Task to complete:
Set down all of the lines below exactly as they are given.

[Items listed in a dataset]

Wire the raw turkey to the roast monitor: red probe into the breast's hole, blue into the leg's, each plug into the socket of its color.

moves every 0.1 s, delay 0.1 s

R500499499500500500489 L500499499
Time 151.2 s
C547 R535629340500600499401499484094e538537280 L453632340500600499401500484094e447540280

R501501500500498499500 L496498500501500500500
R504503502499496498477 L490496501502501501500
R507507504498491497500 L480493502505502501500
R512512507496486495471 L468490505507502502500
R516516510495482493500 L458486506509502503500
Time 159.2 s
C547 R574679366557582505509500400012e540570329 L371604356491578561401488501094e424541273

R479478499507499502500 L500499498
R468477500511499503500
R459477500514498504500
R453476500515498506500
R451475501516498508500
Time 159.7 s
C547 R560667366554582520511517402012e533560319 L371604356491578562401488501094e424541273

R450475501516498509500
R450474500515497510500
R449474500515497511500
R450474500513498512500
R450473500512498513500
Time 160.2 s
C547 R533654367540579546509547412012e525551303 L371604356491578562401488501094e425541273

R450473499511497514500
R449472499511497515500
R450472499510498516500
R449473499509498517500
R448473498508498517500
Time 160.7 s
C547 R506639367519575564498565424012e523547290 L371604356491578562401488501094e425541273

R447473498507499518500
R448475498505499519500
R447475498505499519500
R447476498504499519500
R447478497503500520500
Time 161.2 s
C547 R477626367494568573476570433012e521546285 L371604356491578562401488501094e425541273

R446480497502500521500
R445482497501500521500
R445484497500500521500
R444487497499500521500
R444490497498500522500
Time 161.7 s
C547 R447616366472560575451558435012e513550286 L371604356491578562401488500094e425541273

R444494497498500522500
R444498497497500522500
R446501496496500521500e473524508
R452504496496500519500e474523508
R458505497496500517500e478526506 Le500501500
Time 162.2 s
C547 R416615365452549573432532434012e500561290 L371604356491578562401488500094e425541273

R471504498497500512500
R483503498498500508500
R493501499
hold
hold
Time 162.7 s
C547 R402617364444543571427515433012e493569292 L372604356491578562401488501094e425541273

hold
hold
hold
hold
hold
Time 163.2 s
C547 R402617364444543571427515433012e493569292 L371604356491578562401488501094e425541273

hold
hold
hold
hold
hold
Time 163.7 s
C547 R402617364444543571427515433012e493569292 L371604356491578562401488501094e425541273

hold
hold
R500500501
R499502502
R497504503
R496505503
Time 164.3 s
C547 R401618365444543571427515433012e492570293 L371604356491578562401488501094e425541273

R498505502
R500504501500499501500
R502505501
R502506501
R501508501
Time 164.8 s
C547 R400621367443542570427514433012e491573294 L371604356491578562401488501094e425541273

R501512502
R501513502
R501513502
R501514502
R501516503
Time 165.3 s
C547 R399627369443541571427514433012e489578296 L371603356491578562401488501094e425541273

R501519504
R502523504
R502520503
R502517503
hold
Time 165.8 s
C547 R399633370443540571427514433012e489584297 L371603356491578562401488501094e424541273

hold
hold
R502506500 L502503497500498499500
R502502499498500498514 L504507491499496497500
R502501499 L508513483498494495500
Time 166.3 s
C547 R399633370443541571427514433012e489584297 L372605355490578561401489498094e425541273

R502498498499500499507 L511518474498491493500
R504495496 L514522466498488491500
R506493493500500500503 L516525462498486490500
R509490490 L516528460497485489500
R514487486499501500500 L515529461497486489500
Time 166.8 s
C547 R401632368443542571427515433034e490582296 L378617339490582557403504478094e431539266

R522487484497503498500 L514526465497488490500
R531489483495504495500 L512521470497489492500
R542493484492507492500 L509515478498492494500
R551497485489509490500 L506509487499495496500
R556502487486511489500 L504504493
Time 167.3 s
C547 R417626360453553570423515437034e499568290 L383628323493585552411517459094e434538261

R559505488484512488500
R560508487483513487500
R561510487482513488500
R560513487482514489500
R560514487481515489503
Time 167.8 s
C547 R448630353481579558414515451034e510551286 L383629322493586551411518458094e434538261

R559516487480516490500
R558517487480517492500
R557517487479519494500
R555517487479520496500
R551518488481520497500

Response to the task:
Wire the raw turkey to the roast monitor: red probe into the breast's hole, blue into the leg's, each plug into the socket of its color.

moves every 0.1 s, delay 0.1 s

R500499499500500500489 L500499499
Time 151.2 s
C547 R535629340500600499401499484094e538537280 L453632340500600499401500484094e447540280

R501501500500498499500 L496498500501500500500
R504503502499496498477 L490496501502501501500
R507507504498491497500 L480493502505502501500
R512512507496486495471 L468490505507502502500
R516516510495482493500 L458486506509502503500
Time 159.2 s
C547 R574679366557582505509500400012e540570329 L371604356491578561401488501094e424541273

R479478499507499502500 L500499498
R468477500511499503500
R459477500514498504500
R453476500515498506500
R451475501516498508500
Time 159.7 s
C547 R560667366554582520511517402012e533560319 L371604356491578562401488501094e424541273

R450475501516498509500
R450474500515497510500
R449474500515497511500
R450474500513498512500
R450473500512498513500
Time 160.2 s
C547 R533654367540579546509547412012e525551303 L371604356491578562401488501094e425541273

R450473499511497514500
R449472499511497515500
R450472499510498516500
R449473499509498517500
R448473498508498517500
Time 160.7 s
C547 R506639367519575564498565424012e523547290 L371604356491578562401488501094e425541273

R447473498507499518500
R448475498505499519500
R447475498505499519500
R447476498504499519500
R447478497503500520500
Time 161.2 s
C547 R477626367494568573476570433012e521546285 L371604356491578562401488501094e425541273

R446480497502500521500
R445482497501500521500
R445484497500500521500
R444487497499500521500
R444490497498500522500
Time 161.7 s
C547 R447616366472560575451558435012e513550286 L371604356491578562401488500094e425541273

R444494497498500522500
R444498497497500522500
R446501496496500521500e473524508
R452504496496500519500e474523508
R458505497496500517500e478526506 Le500501500
Time 162.2 s
C547 R416615365452549573432532434012e500561290 L371604356491578562401488500094e425541273

R471504498497500512500
R483503498498500508500
R493501499
hold
hold
Time 162.7 s
C547 R402617364444543571427515433012e493569292 L372604356491578562401488501094e425541273

hold
hold
hold
hold
hold
Time 163.2 s
C547 R402617364444543571427515433012e493569292 L371604356491578562401488501094e425541273

hold
hold
hold
hold
hold
Time 163.7 s
C547 R402617364444543571427515433012e493569292 L371604356491578562401488501094e425541273

hold
hold
R500500501
R499502502
R497504503
R496505503
Time 164.3 s
C547 R401618365444543571427515433012e492570293 L371604356491578562401488501094e425541273

R498505502
R500504501500499501500
R502505501
R502506501
R501508501
Time 164.8 s
C547 R400621367443542570427514433012e491573294 L371604356491578562401488501094e425541273

R501512502
R501513502
R501513502
R501514502
R501516503
Time 165.3 s
C547 R399627369443541571427514433012e489578296 L371603356491578562401488501094e425541273

R501519504
R502523504
R502520503
R502517503
hold
Time 165.8 s
C547 R399633370443540571427514433012e489584297 L371603356491578562401488501094e424541273

hold
hold
R502506500 L502503497500498499500
R502502499498500498514 L504507491499496497500
R502501499 L508513483498494495500
Time 166.3 s
C547 R399633370443541571427514433012e489584297 L372605355490578561401489498094e425541273

R502498498499500499507 L511518474498491493500
R504495496 L514522466498488491500
R506493493500500500503 L516525462498486490500
R509490490 L516528460497485489500
R514487486499501500500 L515529461497486489500
Time 166.8 s
C547 R401632368443542571427515433034e490582296 L378617339490582557403504478094e431539266

R522487484497503498500 L514526465497488490500
R531489483495504495500 L512521470497489492500
R542493484492507492500 L509515478498492494500
R551497485489509490500 L506509487499495496500
R556502487486511489500 L504504493
Time 167.3 s
C547 R417626360453553570423515437034e499568290 L383628323493585552411517459094e434538261

R559505488484512488500
R560508487483513487500
R561510487482513488500
R560513487482514489500
R560514487481515489503
Time 167.8 s
C547 R448630353481579558414515451034e510551286 L383629322493586551411518458094e434538261

R559516487480516490500
R558517487480517492500
R557517487479519494500
R555517487479520496500
R551518488481520497500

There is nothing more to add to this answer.